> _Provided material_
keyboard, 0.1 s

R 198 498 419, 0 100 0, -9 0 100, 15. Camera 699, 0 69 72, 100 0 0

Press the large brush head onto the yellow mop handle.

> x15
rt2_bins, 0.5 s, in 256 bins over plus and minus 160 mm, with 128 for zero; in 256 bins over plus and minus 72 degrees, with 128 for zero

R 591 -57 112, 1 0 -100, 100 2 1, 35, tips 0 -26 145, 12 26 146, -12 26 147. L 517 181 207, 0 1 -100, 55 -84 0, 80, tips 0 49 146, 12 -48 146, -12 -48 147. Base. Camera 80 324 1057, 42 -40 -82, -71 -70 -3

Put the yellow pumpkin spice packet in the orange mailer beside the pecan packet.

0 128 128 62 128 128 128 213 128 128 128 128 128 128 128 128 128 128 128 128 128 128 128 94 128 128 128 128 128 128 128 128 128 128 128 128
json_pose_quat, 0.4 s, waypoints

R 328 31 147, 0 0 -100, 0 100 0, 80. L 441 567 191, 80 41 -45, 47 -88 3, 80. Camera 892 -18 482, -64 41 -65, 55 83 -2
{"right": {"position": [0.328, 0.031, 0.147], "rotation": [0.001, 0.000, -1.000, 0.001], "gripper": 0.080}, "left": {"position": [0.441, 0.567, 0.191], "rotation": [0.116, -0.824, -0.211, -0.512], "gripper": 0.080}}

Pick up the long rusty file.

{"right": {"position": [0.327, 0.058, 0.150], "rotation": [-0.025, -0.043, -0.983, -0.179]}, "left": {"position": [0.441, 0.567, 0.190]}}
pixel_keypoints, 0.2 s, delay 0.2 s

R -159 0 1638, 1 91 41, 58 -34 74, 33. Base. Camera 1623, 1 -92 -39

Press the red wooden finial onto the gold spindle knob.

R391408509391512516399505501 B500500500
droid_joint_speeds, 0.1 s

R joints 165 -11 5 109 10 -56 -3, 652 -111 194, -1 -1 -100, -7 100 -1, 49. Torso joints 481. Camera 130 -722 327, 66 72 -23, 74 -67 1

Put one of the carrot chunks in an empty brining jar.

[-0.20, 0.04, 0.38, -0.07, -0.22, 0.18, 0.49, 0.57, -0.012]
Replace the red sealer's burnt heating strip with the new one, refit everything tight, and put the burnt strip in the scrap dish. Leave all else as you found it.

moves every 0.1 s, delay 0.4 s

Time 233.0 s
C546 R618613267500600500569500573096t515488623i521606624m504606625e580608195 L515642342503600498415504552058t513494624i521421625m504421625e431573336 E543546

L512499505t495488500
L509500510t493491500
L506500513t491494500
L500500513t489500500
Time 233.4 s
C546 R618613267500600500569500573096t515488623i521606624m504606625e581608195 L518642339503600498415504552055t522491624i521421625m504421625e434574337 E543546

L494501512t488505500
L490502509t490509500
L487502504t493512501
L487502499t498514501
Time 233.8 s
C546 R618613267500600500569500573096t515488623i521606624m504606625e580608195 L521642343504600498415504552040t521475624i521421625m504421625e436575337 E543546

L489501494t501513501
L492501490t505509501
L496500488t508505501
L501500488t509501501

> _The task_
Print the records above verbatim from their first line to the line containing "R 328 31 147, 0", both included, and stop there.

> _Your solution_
keyboard, 0.1 s

R 198 498 419, 0 100 0, -9 0 100, 15. Camera 699, 0 69 72, 100 0 0

Press the large brush head onto the yellow mop handle.

> x15
rt2_bins, 0.5 s, in 256 bins over plus and minus 160 mm, with 128 for zero; in 256 bins over plus and minus 72 degrees, with 128 for zero

R 591 -57 112, 1 0 -100, 100 2 1, 35, tips 0 -26 145, 12 26 146, -12 26 147. L 517 181 207, 0 1 -100, 55 -84 0, 80, tips 0 49 146, 12 -48 146, -12 -48 147. Base. Camera 80 324 1057, 42 -40 -82, -71 -70 -3

Put the yellow pumpkin spice packet in the orange mailer beside the pecan packet.

0 128 128 62 128 128 128 213 128 128 128 128 128 128 128 128 128 128 128 128 128 128 128 94 128 128 128 128 128 128 128 128 128 128 128 128
json_pose_quat, 0.4 s, waypoints

R 328 31 147, 0 0 -100, 0 100 0, 80. L 441 567 191, 80 41 -45, 47 -88 3, 80. Camera 892 -18 482, -64 41 -65, 55 83 -2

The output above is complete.